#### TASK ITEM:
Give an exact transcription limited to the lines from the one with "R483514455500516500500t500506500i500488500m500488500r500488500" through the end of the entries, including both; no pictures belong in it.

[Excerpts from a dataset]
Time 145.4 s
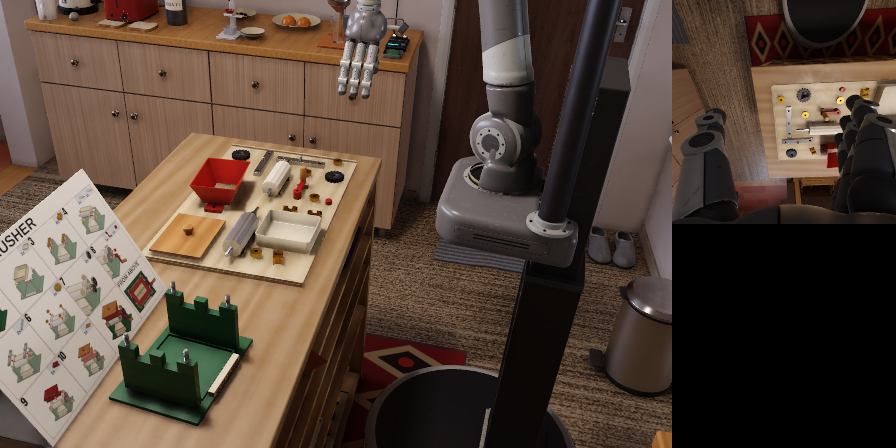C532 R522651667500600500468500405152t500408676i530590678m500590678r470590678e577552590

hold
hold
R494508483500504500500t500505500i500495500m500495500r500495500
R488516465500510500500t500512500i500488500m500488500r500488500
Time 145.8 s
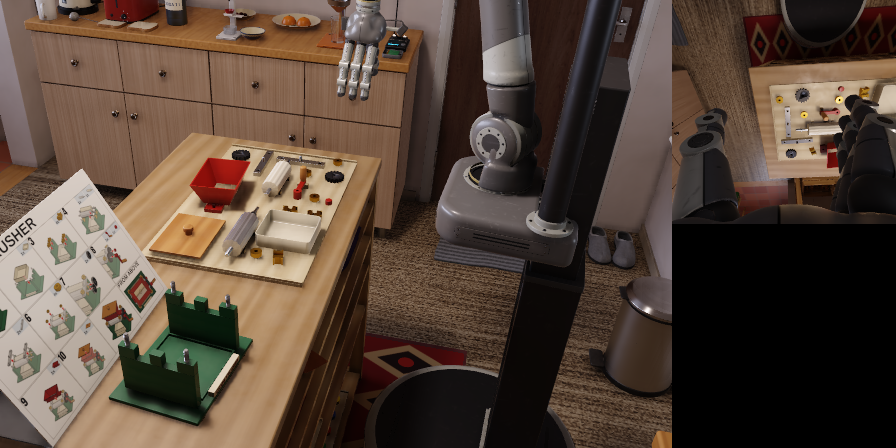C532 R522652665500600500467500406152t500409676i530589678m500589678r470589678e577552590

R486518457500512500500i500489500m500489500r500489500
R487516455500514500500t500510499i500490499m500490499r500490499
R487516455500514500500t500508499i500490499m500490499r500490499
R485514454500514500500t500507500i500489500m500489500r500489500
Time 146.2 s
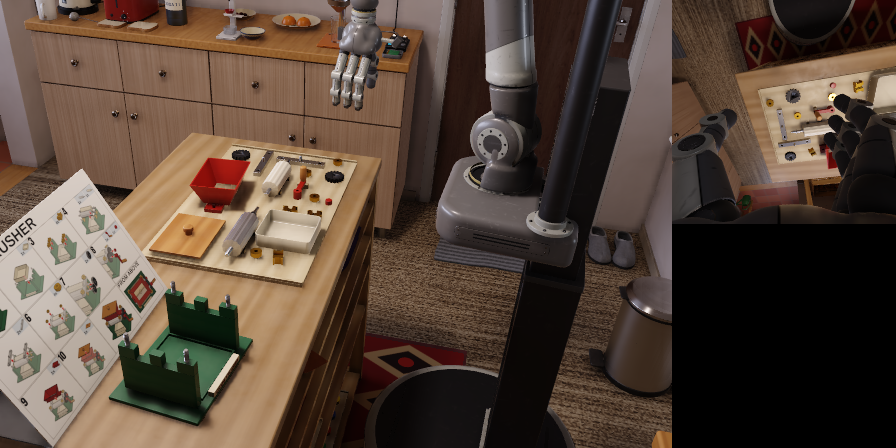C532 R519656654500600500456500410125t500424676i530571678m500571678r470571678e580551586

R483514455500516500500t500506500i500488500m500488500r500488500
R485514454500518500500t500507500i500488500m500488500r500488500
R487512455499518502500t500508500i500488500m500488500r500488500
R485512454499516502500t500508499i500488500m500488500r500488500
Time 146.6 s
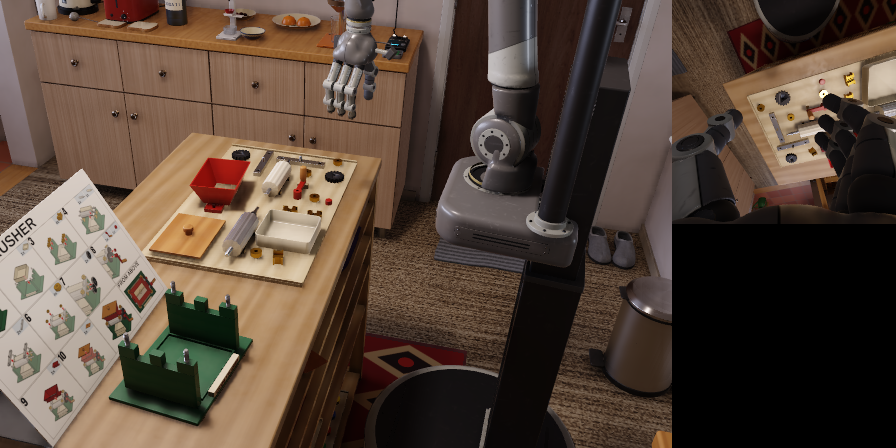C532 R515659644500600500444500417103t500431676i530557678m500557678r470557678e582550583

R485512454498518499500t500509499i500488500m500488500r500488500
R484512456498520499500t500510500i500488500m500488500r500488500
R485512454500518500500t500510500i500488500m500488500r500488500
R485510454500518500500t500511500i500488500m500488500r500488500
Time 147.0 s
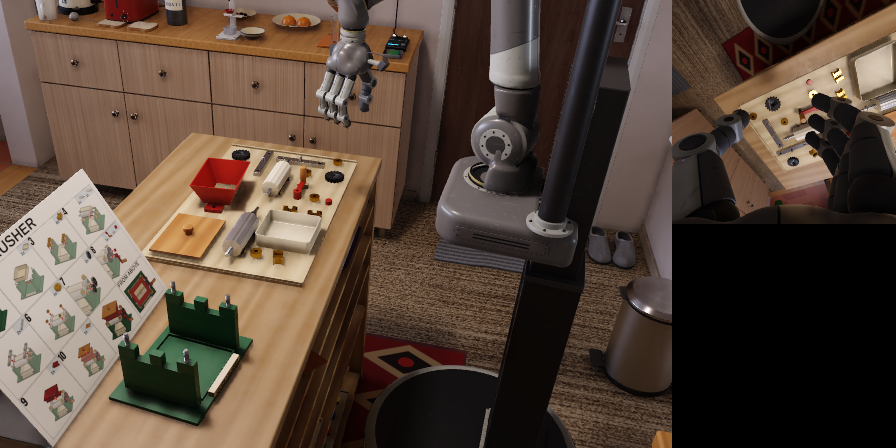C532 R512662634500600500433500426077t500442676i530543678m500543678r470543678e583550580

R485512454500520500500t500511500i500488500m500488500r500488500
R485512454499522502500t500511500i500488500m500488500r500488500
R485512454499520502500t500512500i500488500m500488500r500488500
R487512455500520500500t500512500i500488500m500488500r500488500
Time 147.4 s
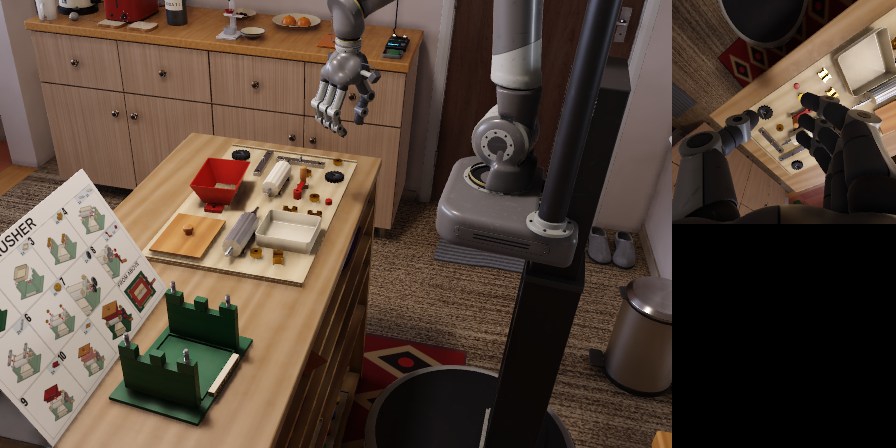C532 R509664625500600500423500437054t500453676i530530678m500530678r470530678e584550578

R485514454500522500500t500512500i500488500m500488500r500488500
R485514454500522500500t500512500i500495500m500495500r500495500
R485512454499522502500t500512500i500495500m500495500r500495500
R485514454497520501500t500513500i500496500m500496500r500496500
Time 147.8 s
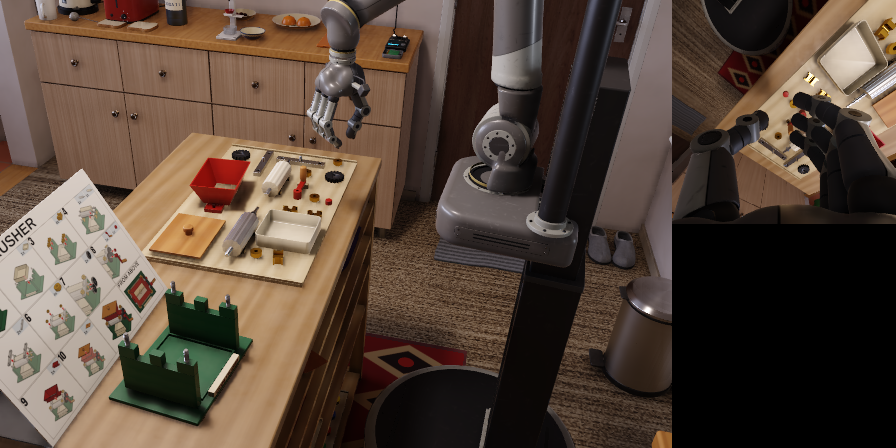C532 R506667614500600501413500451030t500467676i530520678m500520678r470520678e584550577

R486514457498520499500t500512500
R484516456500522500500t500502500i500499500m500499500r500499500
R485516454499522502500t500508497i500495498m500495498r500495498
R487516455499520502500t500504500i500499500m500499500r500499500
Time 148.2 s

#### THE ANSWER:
R483514455500516500500t500506500i500488500m500488500r500488500
R485514454500518500500t500507500i500488500m500488500r500488500
R487512455499518502500t500508500i500488500m500488500r500488500
R485512454499516502500t500508499i500488500m500488500r500488500
Time 146.6 s
C532 R515659644500600500444500417103t500431676i530557678m500557678r470557678e582550583

R485512454498518499500t500509499i500488500m500488500r500488500
R484512456498520499500t500510500i500488500m500488500r500488500
R485512454500518500500t500510500i500488500m500488500r500488500
R485510454500518500500t500511500i500488500m500488500r500488500
Time 147.0 s
C532 R512662634500600500433500426077t500442676i530543678m500543678r470543678e583550580

R485512454500520500500t500511500i500488500m500488500r500488500
R485512454499522502500t500511500i500488500m500488500r500488500
R485512454499520502500t500512500i500488500m500488500r500488500
R487512455500520500500t500512500i500488500m500488500r500488500
Time 147.4 s
C532 R509664625500600500423500437054t500453676i530530678m500530678r470530678e584550578

R485514454500522500500t500512500i500488500m500488500r500488500
R485514454500522500500t500512500i500495500m500495500r500495500
R485512454499522502500t500512500i500495500m500495500r500495500
R485514454497520501500t500513500i500496500m500496500r500496500
Time 147.8 s
C532 R506667614500600501413500451030t500467676i530520678m500520678r470520678e584550577

R486514457498520499500t500512500
R484516456500522500500t500502500i500499500m500499500r500499500
R485516454499522502500t500508497i500495498m500495498r500495498
R487516455499520502500t500504500i500499500m500499500r500499500
Time 148.2 s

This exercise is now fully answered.